Waktu menjadi prioritas utama yang dikejar oleh semua orang. Bahkan waktu pun
menjadi alat transaksi. Time is money. Mereka naik bis bayarnya pakai waktu.
Mereka membeli kopi bayarnya pakai waktu. Mereka bekerja dengan digaji waktu.
Ada manusia-manusia jahat yang kerjanya mencuri waktu. Iya, mencuri waktu dalam
arti sebenarnya. Menyedot waktu yang ada pada seseorang hingga nol agar miliknya
sendiri bertambah. Bahkan aktivitas bank pun orientasinya adalah waktu, simpan
pinjam waktu! Well, saya benar-benar melongo menikmati film ini. Idenya gila
tapi dipikir-pikir ya masuk akal juga, edan tenanan hehehe.
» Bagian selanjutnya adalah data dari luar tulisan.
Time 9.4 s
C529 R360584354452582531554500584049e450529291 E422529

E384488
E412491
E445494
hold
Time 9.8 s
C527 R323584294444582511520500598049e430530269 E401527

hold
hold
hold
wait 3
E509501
Lalu dimana konfliknya? Adalah seorang
pemuda bernama Will Salas yang hidup di wilayah kelas rendah, populasi miskin
waktu. Dia dikisahkan bekerja sebagai seorang buruh yang harus pontang-panting
demi kelangsungan denyut waktu di lengannya. Selain itu juga demi menyokong
waktu sang ibu. Satu hal yang juga lucu di sini adalah, meski namanya ibu dan
anak, namun dari segi fisik mereka setara, sama-sama menawan. Kan ceritanya
perubahan fisiknya berhenti pada usia 25 tahun, ingat? Jadi yang namanya ayah,
ibu, anak, kakek, nenek, fisiknya semua muda. Begitu. Nah karena ceritanya Will
dan ibunya ini bernasib miskin waktu, maka mereka benar-benar harus saling
support. Apalagi sang ibu yang waktunya hanya tinggal beberapa jam saja. Nah,
tentang Will dan ibunya ini ada adegan yang sungguh sangat mengharukan lho!
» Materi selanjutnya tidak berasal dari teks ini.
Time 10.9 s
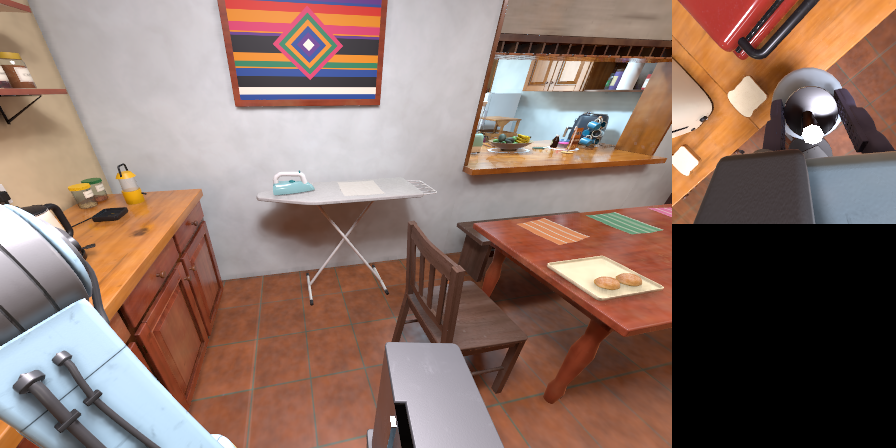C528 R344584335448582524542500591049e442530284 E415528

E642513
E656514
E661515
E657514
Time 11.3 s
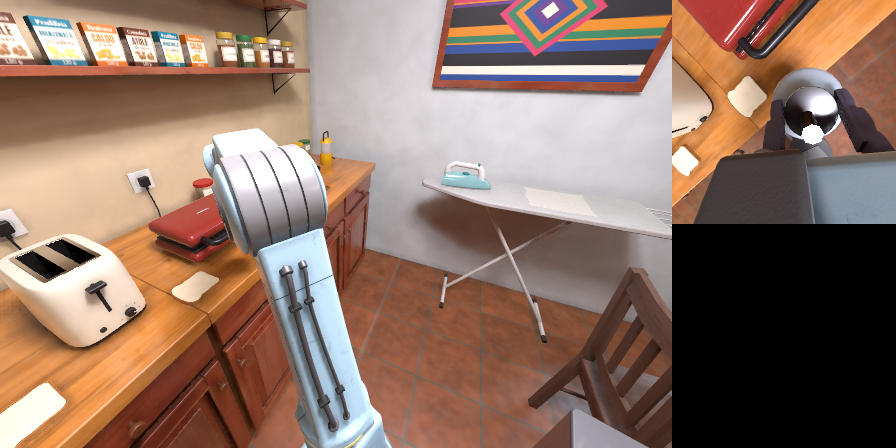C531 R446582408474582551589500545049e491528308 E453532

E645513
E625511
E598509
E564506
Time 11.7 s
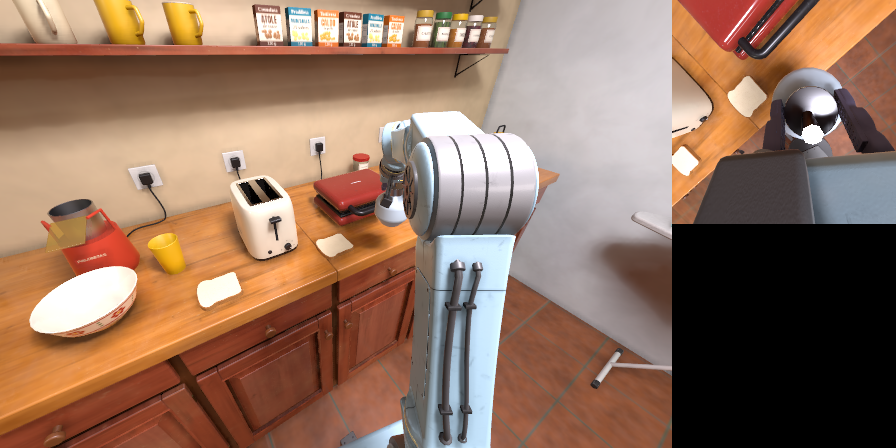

Apakah itu? Tonton sendiri aja ya…
Kembali ke soal konflik utama. Pada
satu kesempatan, Will Salas menerima rezeki nomplok dari seseorang yang berasal
dari wilayah kelas atas, populasi kaya waktu. Si waktuwan (karena hartanya
berupa waktu hihi) ini ceritanya bosan hidup dalam keabadian yang tiada
habisnya. Ironis ya, ketika dia memiliki keabadian ternyata yang dirindukannya
justru ketidakabadian itu sendiri. Jadi singkat cerita dia menghibahkan seluruh
waktunya yang berjumlah ratusan tahun kepada Will. Dia hanya menyisakan
beberapa menit terakhir saja untuk menikmati pagi sebelum akhirnya mati.
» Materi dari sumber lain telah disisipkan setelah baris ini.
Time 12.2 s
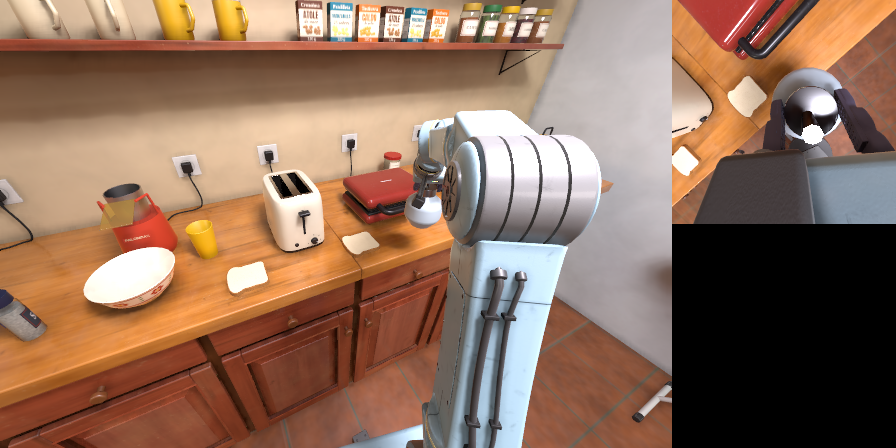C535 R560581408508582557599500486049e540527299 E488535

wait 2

Maka yang tadinya Will Salas ini adalah pemuda kere
waktu, sekarang dia naik kelas menjadi seorang waktuwan yang kaya raya. Dan
karena muak dengan perbedaan status sosial dan pembagian wilayah antara si kaya
dan si miskin waktu, meneroboslah si Will ini ke Zona Greenwich. Niatnya sih
untuk membuat perubahan, agar nantinya orang-orang di wilayah di mana dia
berasal pun bisa menikmati waktu senyaman seperti di Zona Greenwich.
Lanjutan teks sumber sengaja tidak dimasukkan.